Pass der Bergtouren

  1. Klasse der technischen Bergtouren.
  2. Gebiet 2.10, Kaukasus, Berge von Dagestan, Chechychai-Schlucht.
  3. Erydag, 3925 m, Punkt 31–32, Route von S. Efimov 1981, über den linken Teil der NW-Wand durch „Zerkalo“, Felsroute.
  4. 6A Schwierigkeitsgrad, 3. Begehung.
  5. Charakteristik der Route: Höhendifferenz der Route 1065 m, Höhendifferenz der Wand 940 m (von 2860 bis 3800 m), durchschnittliche Steilheit der Wand 70°, Länge der Route 2400 m, Länge des Wandteils der Route 1100 m (Abschnitte R3–R19 und R20–R60 an Fels UIAA), Länge der Abschnitte: 1 — 1075 m, 2 — 295 m, 3 — 65 m, 4 — 170 m, 5 — 610 m, davon 90 m auf IT0, 6 — 185 m, davon 120 m auf IT0, insgesamt Kletterei auf IT0 — 210 m, davon 25 m auf Sky-Hook, Schwierigkeitsgrad der Kletterei auf IT0: A1–55 m, A2–95 m, A3–60 m.
  6. Verwendet: Felshaken 216/99, normale Felshaken 114/44, Bohrhaken 53/23, Felsvorsprünge 3. Davon verwendet: zuvor platzierte und nicht entfernte Felshaken — 2 Stück, zuvor eingeschlagene und nicht entfernte normale Felshaken — 8 Stück, zuvor eingeschlagene Bohrhaken — 24 Stück, zuvor gebohrte Löcher für Sky-Hook — 10 Stück.

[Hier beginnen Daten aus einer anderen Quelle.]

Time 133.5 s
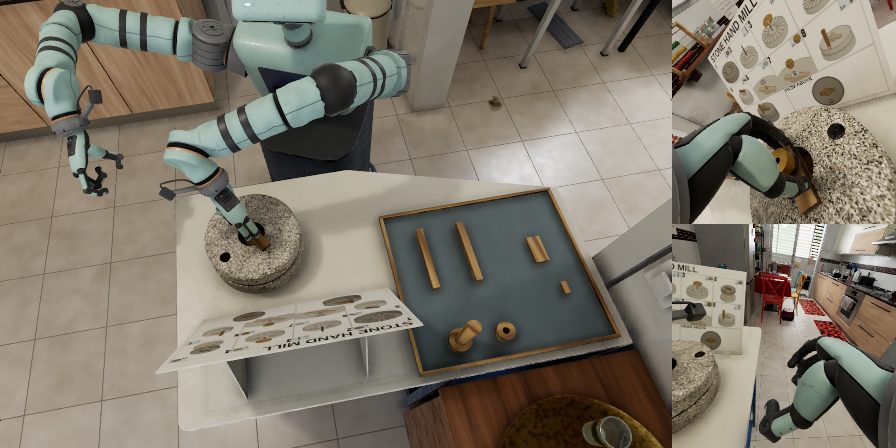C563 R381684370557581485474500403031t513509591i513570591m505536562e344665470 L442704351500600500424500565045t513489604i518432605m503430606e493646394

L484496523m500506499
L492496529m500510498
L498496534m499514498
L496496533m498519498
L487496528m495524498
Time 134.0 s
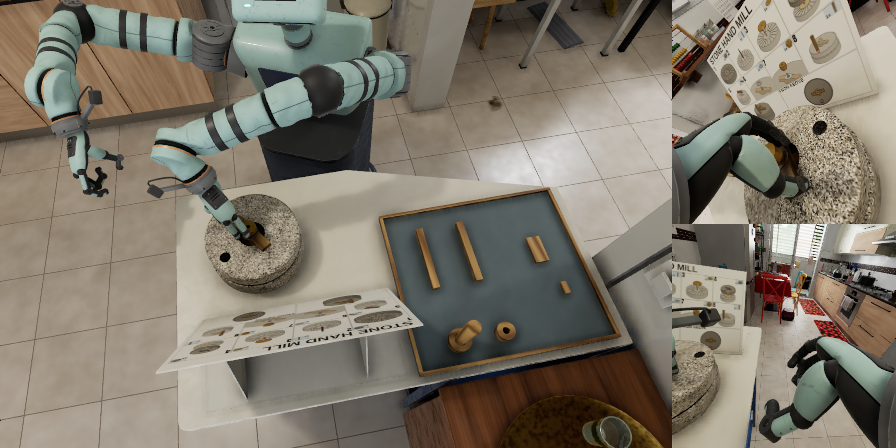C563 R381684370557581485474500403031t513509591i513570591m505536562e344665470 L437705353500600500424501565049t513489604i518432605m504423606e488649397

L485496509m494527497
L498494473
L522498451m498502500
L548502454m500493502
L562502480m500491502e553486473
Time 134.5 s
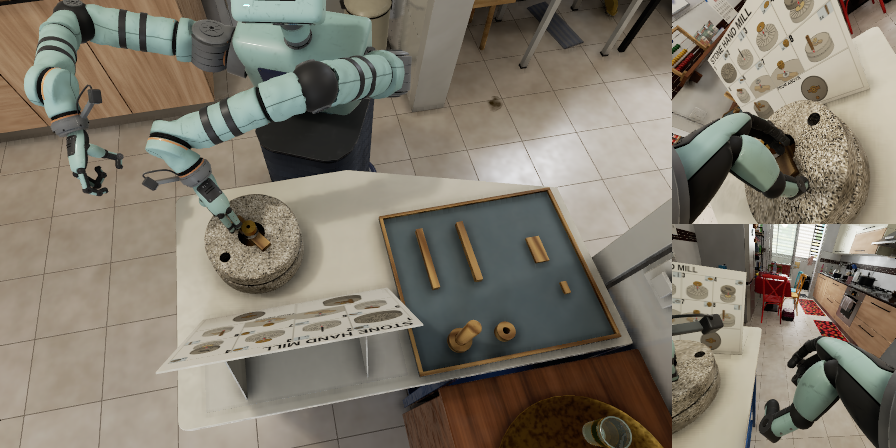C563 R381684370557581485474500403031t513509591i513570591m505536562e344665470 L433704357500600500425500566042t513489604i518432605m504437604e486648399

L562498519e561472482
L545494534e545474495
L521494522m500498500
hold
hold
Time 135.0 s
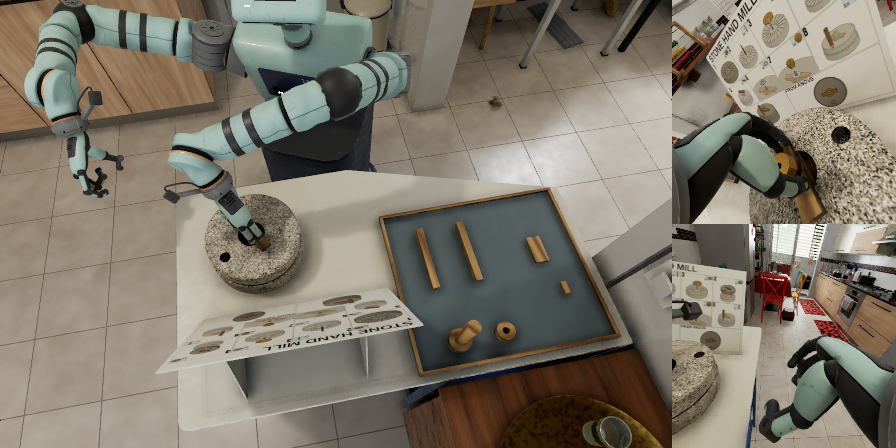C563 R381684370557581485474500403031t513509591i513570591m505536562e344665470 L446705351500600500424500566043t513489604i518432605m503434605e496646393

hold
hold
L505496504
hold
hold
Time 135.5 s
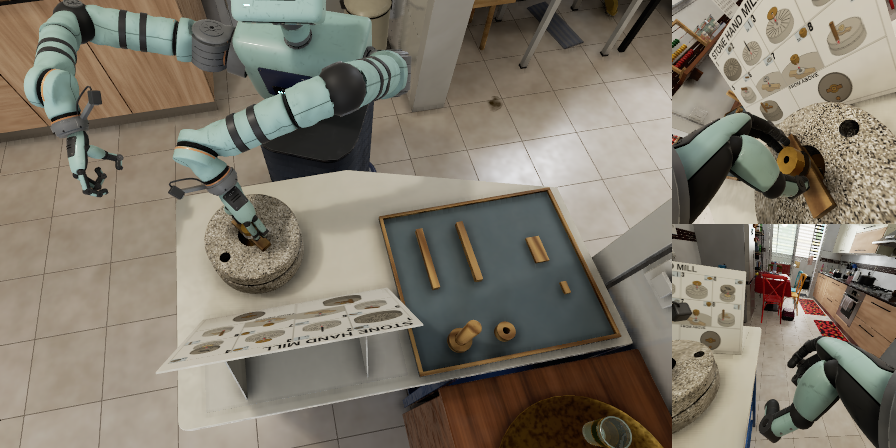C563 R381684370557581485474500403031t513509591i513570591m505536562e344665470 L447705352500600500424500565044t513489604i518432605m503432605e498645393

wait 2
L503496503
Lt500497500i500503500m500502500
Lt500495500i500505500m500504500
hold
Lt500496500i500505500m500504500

Auf der Route zurückgelassen: Felshaken — 2 Stück, normale Felshaken — 3 Stück, Löcher von Bohrhaken — 29 Stück.
  7. Arbeitszeit der Mannschaft — 3 Tage, Stunden — 37,5, davon abendliche Vorarbeit — 4 Stunden.
  8. Übernachtungen: 1. (3250 m) liegend in einer Nische auf einer ausgelegten Plattform für drei Personen; 2. (3550 m) eine Person im Hängematte, zwei Personen halb liegend auf einer ausgelegten Plattform.
  9. Leiter: Dorro Konstantin Eduardovich — KMS Teilnehmer:
    • Velikanov Vladimir Yuryevich — KMS
    • Shanavazov Shanavaz Eldarovich — KMS
  10. Trainer: Murtazaliev Ziyabudin Murtazalievich — 1. Sportklasse
  11. Aufstieg zur Route — 18. Juni 1996. Gipfel — 20. Juni 1996. Rückkehr zum Basislager „Erydag“ — 21. Juni 1996.
  12. Organisation: Dagestanische Such- und Rettungsdienst des russischen Katastrophenschutzministeriums.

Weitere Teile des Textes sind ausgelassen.